Overseas expansion can be a tremendous opportunity for a business, but many companies hesitate before taking that first step outside the country’s borders.
Unfamiliar regulations, long-distance management and other issues can crop up, but the risk can pay off.
That was the case for of Landover, Md., a provider of management, administrative and meeting support for federal government agencies and contractors. The company had an enormous opportunity that required it to open an office in London, England. And it almost didn’t take it. But with the right advice and the right personnel, this global expansion paid off.
“As a small business, we were anxious about accepting work in London,” notes President and CEO Wayne Gatewood. “Our job was to set up operations overseas to support global conferences, events and gatherings by the international community. We had never been overseas. We almost turned the work down. We were leery about stepping outside of our comfort zone.”
Here’s how Quality Support ensured that its overseas expansion was a success.
Get the facts – and the forms
Business rules and regulations vary significantly from country to country, so a critical first step is to understand what is required to open an office in a given country. Gatewood quickly discovered that Quality Support’s first challenge was to apply for a license to operate in Great Britain. “We didn’t know how to do that,” Gatewood admits, so he hired an attorney who understood how to do business in Britain to get that done. Next came having to deal with offshore taxes and other requirements. “Our CPA explained that there were taxes we’d have to pay and certain documents we’d have to file,” Gatewood adds. “He got in touch with an organization in London that facilitates small business entry into Great Britain. They were able to work with him so we knew what documents needed to be filed.”
Manage processes (here and there)
Another critical hurdle for Quality Support was ensuring that the kinds of processes and logistics that were second nature at home could be transferred to overseas operations. For example, he needed to work with his bank to set up financial relationships on both sides of the Atlantic so he could transfer funds to and from the London office. Since there would be a number of one-time expenses related to opening the office, Quality Support needed to obtain a line of credit. This required Gatewood to show proof – in the form of signed contracts, guarantees and letters of credit – that his company would have the income to manage the loan. Even with this, the U.S. bank with which he had a long-term relationship turned him down. However, he was able to obtain the necessary funds elsewhere.
Choose the right people
For Gatewood, the success of the U.K. operation hinged on putting the right people in place, and empowering those people (who would come from his U.S. office) to manage the venture successfully. He realized it would be impossible to be a hands-on manager. “We employ the leadership training I learned in the Marine Corps,” notes Gatewood. “You have to delegate. If you don’t trust your managers to do what they need to do, you’ve got problems in your organization. You’ve got to hire people who can take care of their people and maintain employee morale.”

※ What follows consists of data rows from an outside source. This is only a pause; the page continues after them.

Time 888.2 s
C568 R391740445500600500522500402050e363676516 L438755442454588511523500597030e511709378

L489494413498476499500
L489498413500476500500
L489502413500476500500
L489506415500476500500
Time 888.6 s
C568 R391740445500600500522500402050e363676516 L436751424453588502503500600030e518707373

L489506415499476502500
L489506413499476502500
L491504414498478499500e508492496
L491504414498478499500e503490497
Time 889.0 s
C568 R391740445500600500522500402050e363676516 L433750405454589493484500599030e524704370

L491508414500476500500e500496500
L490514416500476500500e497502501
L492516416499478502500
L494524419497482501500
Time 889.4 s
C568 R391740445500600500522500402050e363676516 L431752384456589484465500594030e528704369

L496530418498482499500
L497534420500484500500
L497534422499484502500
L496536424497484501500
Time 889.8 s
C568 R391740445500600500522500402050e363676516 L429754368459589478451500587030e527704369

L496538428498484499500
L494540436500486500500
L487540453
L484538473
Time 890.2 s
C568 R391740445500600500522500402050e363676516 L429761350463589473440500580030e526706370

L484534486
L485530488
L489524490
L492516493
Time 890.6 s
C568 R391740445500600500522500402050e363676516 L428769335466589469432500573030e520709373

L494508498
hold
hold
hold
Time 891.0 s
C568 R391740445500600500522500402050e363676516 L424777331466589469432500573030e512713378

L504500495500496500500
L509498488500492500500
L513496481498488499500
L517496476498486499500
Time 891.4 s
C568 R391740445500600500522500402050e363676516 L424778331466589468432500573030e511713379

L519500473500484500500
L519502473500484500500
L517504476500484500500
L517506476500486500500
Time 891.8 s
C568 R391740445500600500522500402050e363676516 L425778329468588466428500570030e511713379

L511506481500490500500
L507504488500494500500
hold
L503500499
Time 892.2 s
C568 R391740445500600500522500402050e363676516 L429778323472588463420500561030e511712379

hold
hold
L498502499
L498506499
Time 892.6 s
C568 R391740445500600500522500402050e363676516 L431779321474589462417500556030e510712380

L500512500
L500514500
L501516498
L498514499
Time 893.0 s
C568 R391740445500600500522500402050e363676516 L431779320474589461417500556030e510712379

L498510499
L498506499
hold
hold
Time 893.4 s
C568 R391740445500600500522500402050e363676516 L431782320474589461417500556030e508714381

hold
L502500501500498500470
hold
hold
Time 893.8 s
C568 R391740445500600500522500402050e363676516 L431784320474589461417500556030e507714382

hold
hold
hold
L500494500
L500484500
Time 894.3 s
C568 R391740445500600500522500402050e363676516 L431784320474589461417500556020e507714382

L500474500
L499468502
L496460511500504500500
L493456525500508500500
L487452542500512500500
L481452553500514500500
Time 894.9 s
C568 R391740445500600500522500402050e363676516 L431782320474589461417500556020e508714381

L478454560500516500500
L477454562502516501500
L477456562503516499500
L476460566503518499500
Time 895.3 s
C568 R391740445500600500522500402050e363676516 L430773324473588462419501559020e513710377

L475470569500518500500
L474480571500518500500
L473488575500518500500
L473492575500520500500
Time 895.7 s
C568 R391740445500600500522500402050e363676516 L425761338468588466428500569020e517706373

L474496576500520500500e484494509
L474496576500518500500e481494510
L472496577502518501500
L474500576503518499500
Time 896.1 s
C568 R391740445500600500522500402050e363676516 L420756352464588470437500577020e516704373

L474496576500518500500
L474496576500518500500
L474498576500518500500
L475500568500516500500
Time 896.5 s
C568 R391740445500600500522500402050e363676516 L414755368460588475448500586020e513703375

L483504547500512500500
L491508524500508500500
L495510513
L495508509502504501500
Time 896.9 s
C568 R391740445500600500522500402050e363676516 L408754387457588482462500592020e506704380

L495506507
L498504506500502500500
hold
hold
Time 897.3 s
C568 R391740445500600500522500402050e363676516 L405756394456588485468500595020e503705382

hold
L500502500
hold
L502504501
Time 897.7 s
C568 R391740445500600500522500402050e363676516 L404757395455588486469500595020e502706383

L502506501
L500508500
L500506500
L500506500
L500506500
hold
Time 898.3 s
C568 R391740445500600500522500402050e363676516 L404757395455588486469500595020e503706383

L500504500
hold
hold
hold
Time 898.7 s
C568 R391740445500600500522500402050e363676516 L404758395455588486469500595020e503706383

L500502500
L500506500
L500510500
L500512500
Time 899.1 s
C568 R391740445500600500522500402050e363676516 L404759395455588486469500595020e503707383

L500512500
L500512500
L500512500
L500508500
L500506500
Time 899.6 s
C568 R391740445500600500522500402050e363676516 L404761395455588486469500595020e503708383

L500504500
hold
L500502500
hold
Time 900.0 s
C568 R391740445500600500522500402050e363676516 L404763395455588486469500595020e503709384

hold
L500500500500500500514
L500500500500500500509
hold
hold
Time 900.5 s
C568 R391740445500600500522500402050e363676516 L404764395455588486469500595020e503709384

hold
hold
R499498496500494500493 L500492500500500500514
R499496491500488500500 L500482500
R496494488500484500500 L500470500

Build a reporting structure
With the right people in place, setting up clear lines of communications between the U.S. and the U.K. became crucial. This ensured that projects that required tight deadlines wouldn’t lag because of time zone or communication issues. “We had twice-weekly reports required from our people,” Gatewood says. “It covered what they worked on, any surge requirements, anything that required beyond normal work day hours, problems and perceived concerns, and what they needed from us here in the U.S. As much as it was their responsibility, we have to mirror that responsibility in the U.S. to give them the tools they need to do it.”
With the right planning, attention to detail and people in place, the whole process of global expansion can be more comfortable – and more profitable – than you ever imagined.